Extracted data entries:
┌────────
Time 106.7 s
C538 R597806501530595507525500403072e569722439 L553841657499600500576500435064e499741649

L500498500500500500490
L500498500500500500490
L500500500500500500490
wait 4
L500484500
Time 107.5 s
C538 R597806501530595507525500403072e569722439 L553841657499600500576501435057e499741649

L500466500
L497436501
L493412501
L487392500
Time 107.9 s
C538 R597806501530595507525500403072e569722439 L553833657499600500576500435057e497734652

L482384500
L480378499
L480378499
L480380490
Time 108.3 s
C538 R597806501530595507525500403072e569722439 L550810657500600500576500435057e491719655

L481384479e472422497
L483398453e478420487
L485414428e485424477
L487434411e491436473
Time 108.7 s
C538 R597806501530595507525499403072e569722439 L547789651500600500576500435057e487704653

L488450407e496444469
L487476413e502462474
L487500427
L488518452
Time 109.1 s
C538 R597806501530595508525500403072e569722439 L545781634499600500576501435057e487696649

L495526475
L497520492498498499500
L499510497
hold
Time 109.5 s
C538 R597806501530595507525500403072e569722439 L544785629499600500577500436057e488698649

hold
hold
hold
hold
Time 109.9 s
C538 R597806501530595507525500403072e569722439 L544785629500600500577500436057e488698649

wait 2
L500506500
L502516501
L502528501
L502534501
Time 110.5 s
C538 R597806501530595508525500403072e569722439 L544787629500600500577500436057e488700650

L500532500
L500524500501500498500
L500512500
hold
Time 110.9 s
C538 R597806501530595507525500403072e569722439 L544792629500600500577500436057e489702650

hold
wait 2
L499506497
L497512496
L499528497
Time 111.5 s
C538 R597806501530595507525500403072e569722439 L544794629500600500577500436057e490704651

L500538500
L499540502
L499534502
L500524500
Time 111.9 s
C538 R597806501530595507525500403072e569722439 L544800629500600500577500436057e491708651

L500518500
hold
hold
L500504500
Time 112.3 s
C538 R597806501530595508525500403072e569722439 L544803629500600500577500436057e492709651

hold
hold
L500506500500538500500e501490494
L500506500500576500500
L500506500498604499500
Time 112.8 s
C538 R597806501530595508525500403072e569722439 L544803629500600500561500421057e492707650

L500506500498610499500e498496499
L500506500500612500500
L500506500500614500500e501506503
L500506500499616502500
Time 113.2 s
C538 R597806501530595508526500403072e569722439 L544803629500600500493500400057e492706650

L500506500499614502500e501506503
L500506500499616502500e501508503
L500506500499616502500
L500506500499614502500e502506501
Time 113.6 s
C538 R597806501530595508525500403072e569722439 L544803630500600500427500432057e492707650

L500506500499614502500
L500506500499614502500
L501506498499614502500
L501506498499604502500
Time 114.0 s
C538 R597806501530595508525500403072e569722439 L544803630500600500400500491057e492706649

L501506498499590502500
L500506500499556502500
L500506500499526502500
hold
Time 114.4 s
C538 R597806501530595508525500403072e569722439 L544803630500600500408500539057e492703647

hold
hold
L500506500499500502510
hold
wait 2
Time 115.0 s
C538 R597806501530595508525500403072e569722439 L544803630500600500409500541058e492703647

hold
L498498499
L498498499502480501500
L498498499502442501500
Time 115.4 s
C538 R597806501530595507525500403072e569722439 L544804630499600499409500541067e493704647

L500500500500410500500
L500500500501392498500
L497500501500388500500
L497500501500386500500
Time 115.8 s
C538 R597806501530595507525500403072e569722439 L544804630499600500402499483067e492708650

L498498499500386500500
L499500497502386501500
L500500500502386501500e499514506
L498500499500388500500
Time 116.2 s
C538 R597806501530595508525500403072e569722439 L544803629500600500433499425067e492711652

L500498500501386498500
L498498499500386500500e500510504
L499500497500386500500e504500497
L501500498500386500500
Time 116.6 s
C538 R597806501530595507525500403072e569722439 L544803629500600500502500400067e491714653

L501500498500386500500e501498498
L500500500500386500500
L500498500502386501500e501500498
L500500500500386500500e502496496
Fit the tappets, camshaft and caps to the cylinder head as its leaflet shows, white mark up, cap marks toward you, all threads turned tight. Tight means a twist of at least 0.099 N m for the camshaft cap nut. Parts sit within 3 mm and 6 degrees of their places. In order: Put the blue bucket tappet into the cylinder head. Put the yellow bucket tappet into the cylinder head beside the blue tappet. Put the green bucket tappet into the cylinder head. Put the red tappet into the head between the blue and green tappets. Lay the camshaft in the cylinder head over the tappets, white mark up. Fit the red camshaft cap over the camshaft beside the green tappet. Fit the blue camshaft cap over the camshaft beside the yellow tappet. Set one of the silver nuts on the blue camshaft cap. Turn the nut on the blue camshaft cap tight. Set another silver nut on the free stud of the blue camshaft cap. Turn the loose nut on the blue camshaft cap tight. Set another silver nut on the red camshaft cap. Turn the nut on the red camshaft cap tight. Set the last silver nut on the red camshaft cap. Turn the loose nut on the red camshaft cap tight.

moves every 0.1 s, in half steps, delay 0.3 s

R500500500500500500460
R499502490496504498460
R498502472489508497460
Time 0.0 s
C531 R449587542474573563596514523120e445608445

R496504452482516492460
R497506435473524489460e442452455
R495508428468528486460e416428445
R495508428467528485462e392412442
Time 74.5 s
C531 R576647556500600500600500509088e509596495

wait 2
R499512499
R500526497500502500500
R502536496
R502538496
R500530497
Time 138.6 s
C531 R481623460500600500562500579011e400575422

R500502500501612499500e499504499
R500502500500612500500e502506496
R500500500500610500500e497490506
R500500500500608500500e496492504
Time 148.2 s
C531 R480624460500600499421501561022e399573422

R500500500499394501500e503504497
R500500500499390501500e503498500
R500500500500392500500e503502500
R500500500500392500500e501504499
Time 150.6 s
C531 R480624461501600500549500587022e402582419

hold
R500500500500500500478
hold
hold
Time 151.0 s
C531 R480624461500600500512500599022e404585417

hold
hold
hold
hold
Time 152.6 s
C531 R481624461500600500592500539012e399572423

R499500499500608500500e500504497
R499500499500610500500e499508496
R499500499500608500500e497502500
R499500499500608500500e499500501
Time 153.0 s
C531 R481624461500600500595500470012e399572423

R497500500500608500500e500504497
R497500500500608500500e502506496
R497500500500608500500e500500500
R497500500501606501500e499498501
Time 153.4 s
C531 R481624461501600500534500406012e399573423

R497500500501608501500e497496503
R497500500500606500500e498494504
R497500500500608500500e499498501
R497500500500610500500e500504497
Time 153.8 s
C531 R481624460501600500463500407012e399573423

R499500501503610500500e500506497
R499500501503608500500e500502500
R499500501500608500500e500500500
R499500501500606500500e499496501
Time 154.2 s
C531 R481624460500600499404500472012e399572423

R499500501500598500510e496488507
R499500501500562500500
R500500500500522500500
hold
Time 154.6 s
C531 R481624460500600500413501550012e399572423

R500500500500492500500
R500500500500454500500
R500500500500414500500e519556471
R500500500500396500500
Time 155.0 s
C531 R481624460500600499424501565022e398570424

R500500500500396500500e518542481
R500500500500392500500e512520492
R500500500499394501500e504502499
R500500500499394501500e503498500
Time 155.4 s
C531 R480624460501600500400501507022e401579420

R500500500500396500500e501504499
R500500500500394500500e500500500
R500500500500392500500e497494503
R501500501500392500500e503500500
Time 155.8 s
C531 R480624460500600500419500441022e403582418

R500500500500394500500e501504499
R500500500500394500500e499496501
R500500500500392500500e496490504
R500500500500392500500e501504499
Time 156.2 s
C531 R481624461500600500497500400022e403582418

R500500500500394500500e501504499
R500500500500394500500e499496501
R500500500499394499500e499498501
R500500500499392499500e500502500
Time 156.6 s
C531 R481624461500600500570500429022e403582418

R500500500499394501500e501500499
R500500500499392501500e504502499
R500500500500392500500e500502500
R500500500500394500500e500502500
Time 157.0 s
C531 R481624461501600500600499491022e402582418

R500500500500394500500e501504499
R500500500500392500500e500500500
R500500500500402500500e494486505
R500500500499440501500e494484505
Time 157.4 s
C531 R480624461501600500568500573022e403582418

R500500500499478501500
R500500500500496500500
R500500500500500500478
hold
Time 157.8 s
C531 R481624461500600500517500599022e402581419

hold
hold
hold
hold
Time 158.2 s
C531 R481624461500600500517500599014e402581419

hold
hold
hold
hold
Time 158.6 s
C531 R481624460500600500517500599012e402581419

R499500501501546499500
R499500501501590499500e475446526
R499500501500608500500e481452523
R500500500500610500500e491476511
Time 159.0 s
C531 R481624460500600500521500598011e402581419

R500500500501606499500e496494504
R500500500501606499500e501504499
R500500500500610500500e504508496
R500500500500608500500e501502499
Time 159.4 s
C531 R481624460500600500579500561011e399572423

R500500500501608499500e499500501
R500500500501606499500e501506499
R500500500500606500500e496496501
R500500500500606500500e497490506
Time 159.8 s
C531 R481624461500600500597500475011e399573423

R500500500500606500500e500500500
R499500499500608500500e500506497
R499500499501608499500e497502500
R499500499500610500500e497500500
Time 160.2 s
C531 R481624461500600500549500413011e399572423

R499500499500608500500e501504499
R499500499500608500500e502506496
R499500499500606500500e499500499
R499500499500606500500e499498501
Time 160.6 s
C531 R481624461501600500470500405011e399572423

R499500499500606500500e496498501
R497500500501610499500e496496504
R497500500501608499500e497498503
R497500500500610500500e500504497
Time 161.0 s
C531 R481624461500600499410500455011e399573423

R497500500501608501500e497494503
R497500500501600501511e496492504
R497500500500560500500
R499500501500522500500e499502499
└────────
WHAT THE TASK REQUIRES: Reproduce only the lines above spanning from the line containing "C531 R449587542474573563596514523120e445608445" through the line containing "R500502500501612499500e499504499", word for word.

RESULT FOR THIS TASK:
C531 R449587542474573563596514523120e445608445

R496504452482516492460
R497506435473524489460e442452455
R495508428468528486460e416428445
R495508428467528485462e392412442
Time 74.5 s
C531 R576647556500600500600500509088e509596495

wait 2
R499512499
R500526497500502500500
R502536496
R502538496
R500530497
Time 138.6 s
C531 R481623460500600500562500579011e400575422

R500502500501612499500e499504499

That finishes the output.